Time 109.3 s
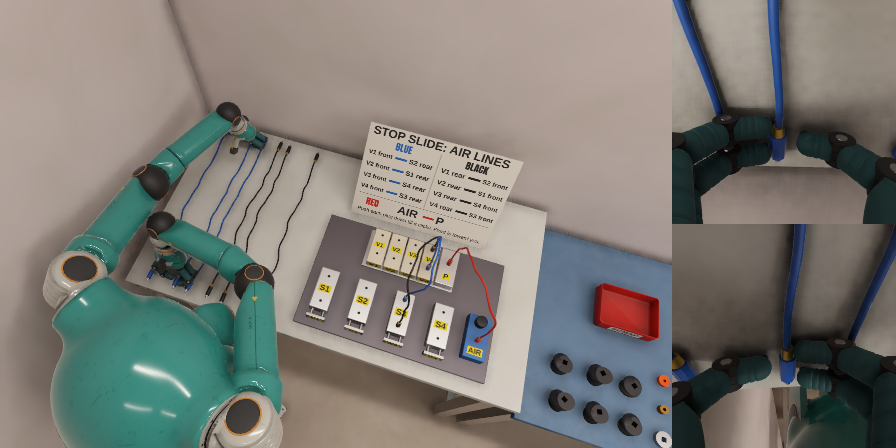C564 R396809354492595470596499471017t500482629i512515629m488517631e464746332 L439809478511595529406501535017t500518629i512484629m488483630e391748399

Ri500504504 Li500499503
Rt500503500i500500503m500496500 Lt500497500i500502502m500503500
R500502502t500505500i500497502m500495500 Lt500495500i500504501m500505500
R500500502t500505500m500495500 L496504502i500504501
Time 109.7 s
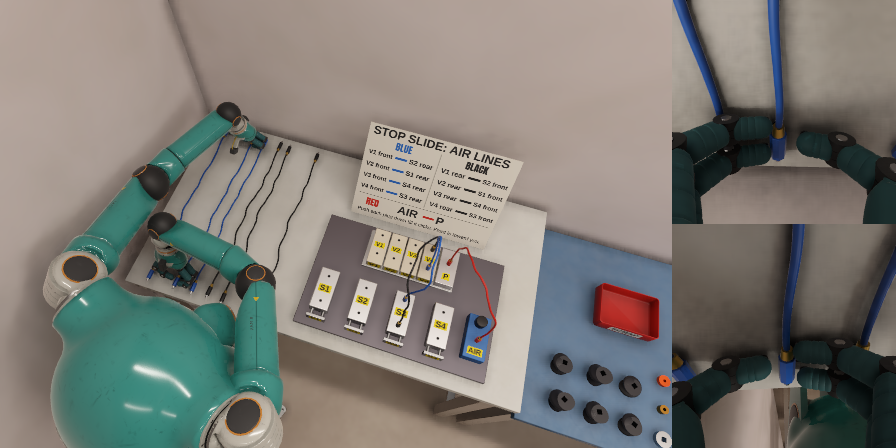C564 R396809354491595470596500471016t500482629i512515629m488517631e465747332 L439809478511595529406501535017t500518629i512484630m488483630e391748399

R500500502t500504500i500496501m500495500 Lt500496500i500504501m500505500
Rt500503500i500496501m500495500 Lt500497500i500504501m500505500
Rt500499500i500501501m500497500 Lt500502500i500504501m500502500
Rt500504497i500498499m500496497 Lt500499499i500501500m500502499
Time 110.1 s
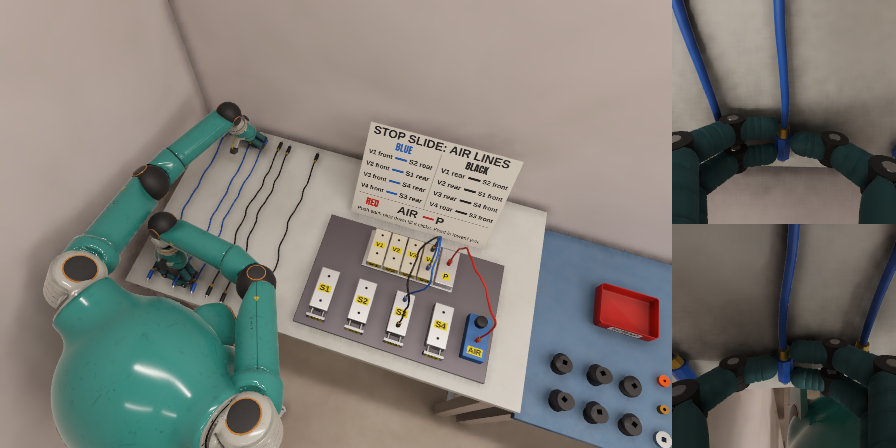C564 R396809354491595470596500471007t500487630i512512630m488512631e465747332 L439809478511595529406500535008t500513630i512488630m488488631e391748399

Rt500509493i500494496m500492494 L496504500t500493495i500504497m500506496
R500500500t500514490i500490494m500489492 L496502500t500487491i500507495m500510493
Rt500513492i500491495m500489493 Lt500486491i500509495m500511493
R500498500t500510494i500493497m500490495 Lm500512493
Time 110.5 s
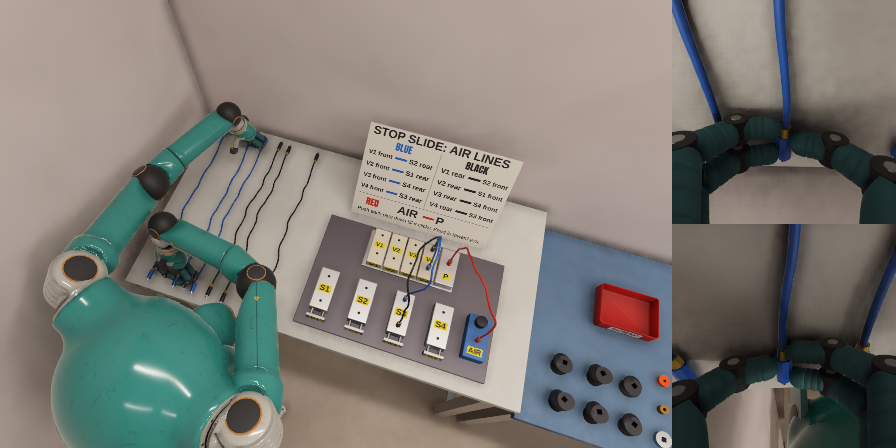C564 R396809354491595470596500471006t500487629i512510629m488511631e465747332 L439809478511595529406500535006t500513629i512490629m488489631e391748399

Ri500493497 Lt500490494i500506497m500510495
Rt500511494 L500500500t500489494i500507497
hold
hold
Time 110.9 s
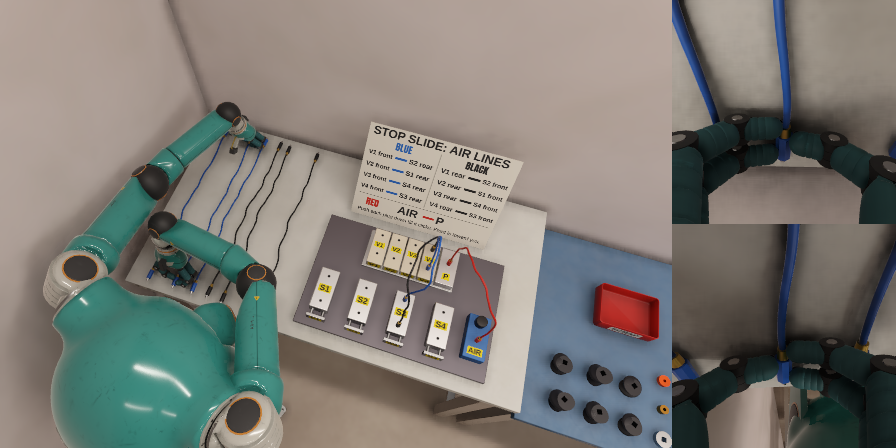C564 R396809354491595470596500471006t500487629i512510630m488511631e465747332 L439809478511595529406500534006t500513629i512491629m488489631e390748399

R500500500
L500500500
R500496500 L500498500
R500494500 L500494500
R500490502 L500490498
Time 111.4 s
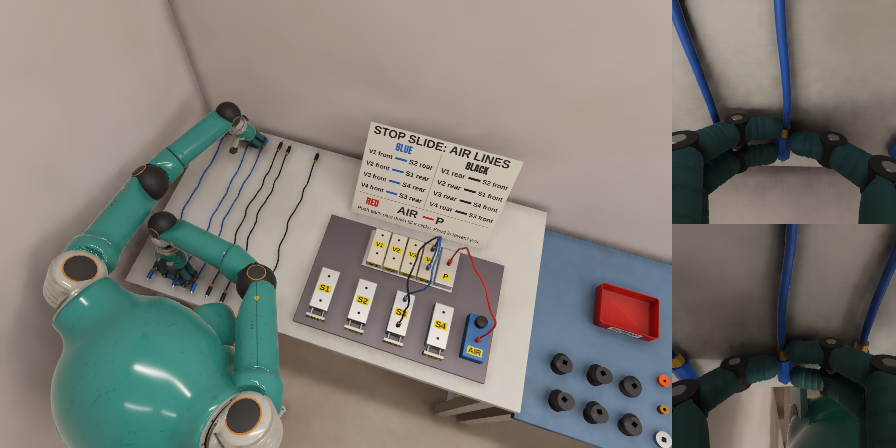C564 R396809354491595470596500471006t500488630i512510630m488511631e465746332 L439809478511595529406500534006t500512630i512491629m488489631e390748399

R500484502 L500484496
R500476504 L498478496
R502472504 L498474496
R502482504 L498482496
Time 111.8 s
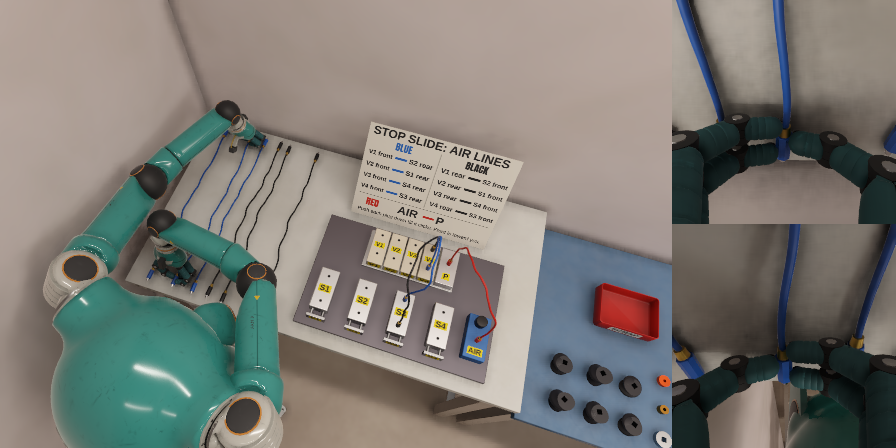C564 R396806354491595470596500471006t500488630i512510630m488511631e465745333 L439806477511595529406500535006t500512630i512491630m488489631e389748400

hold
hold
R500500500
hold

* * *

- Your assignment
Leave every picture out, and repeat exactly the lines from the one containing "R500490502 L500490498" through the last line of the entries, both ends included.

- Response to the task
R500490502 L500490498
Time 111.4 s
C564 R396809354491595470596500471006t500488630i512510630m488511631e465746332 L439809478511595529406500534006t500512630i512491629m488489631e390748399

R500484502 L500484496
R500476504 L498478496
R502472504 L498474496
R502482504 L498482496
Time 111.8 s
C564 R396806354491595470596500471006t500488630i512510630m488511631e465745333 L439806477511595529406500535006t500512630i512491630m488489631e389748400

hold
hold
R500500500
hold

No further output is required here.